Remettant son travail en question après avoir vu celui, bien meilleur, de sa camarade phobique sociale Kyômoto, le film propose des scènes de training montage pouvant sembler classique au premier abord, mais maîtrisées avec brio, notamment concernant l’éclairage changeant dans la chambre où elle dessine en fonction des saisons et sur les petits jump cuts montrant l’accumulation de ses carnets d’entrainement.
Le spectateur assiste à une déclaration d’amour à l’art du manga, dans une histoire où l’on sent que l’auteur a puisé de son vécu pour lui donner vie.
C’est un hasard pur qui lie les héroïnes dont le destin sera partagé dans le monde du manga : Fujino doit livrer son certificat de fin d’année à Kyômoto, mais ne trouvant réponse à ses appels à son domicile, elle griffonne un de ses yonkomas qui virevolte et passe sous la porte de la chambre de sa camarade. Kyômoto le ramasse, et folle de joie de découvrir une oeuvre de celle qui l’a inspirée dans la voie du dessin, vainc sa phobie sociale pour sortir et aller lui parler. Les deux ne se quitteront désormais plus, et deviendront un duo de mangakas à succès dès le lycée.
Leur ascension est toujours suivie dans le temps par un montage maîtrisé sur le passage des saisons et du temps. A noter que l’on voit Fujino de dos très souvent tout le long du métrage (“back” en anglais, le titre prend donc plusieurs sens).
C’est également le hasard, tragique cette fois, qui met fin à la belle amitié entre ces deux femmes : en école d’art, laissant Fujino gérer seule sa série de manga (qui offre un petit clin d’œil à Chainsaw Man), Kyômoto est victime de l’attaque d’un sans abri armé contre l’établissement et tuée. C’est là qu’intervient la poésie de cette œuvre en plongeant dans le registre fantastique : considérant que c’est de la faute du petit dessin qu’elle a fait chez elle lorsqu’elle lui a amené son certificat, Fujino imagine un tout autre scénario où elle déchire son yonkoma ce jour, ce qui fait que son amie ne sort jamais de sa chambre pour la rencontrer.
Dans cette timeline alternative, elle a arrêté le dessin comme prévu de base, et ne devient pas mangaka. Kyômoto finit quand même à l’école d’art victime d’une attaque, mais cette fois est sauvée par Fujino qui s’est mise au karaté. Quoiqu’il arrive, le destin devait les lier.

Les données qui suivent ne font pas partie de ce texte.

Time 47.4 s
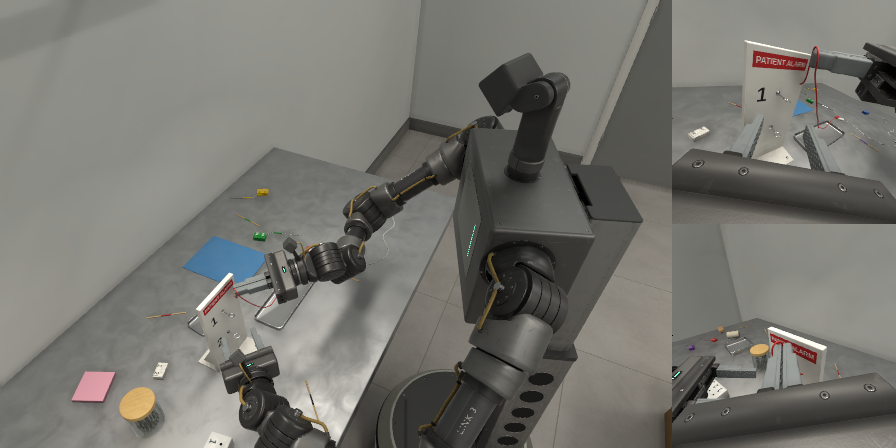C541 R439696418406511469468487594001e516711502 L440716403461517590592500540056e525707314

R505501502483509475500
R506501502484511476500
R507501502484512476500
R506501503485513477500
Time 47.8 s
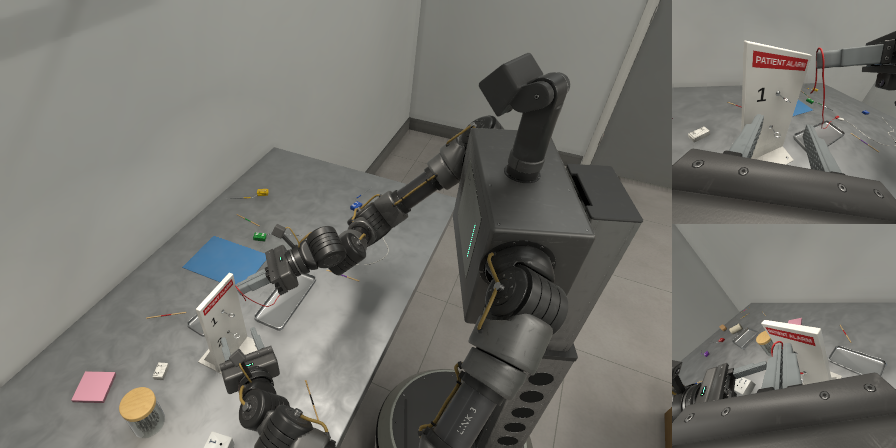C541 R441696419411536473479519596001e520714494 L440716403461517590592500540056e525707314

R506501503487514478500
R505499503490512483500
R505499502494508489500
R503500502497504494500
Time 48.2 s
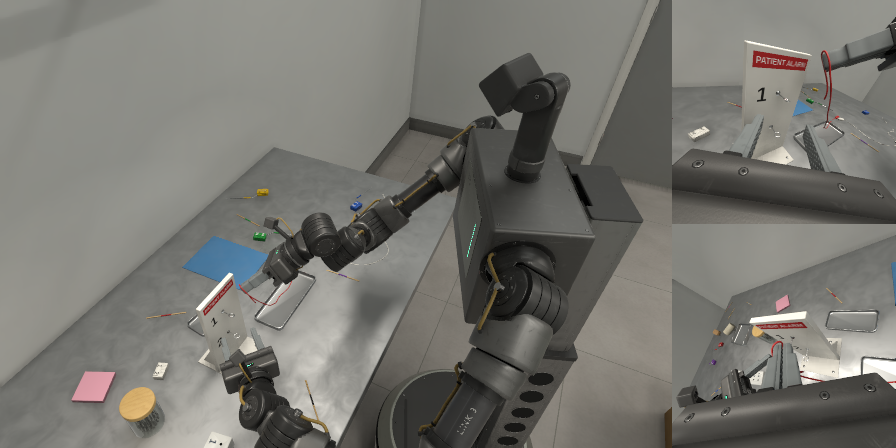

Tout se conclut sur une Fujino dans le présent après avoir retrouvé une petite feuille vierge pour dessiner des quatre cases dans la chambre de Kyômoto. Souriant, elle reprend le travail en accrochant cette petite feuille devant son bureau, comme un rappel du travail accompli jusqu’ici. Et reprend le sien, de dos, penchée sur sa tablette à dessin.
En conclusion, le film adapte très bien le court oneshot duquel il est tiré, en y ajoutant ce que l’animation a de mieux à proposer : des émotions, suscitées par le mouvement ainsi que la musique, discrète mais contribuant tout de même pleinement aux scènes. Même s’il est court, le film a beaucoup à proposer, plusieurs niveaux de lectures, mais l’essentiel sera compris par les spectateurs : c’est l’envie de créer et la passion qui seront moteurs dans nos vies. Et c’est un joli message.
Le oneshot Look Back est disponible aux éditions Crunchyroll chez votre libraire préféré. On ne peut que vous en recommander l’achat.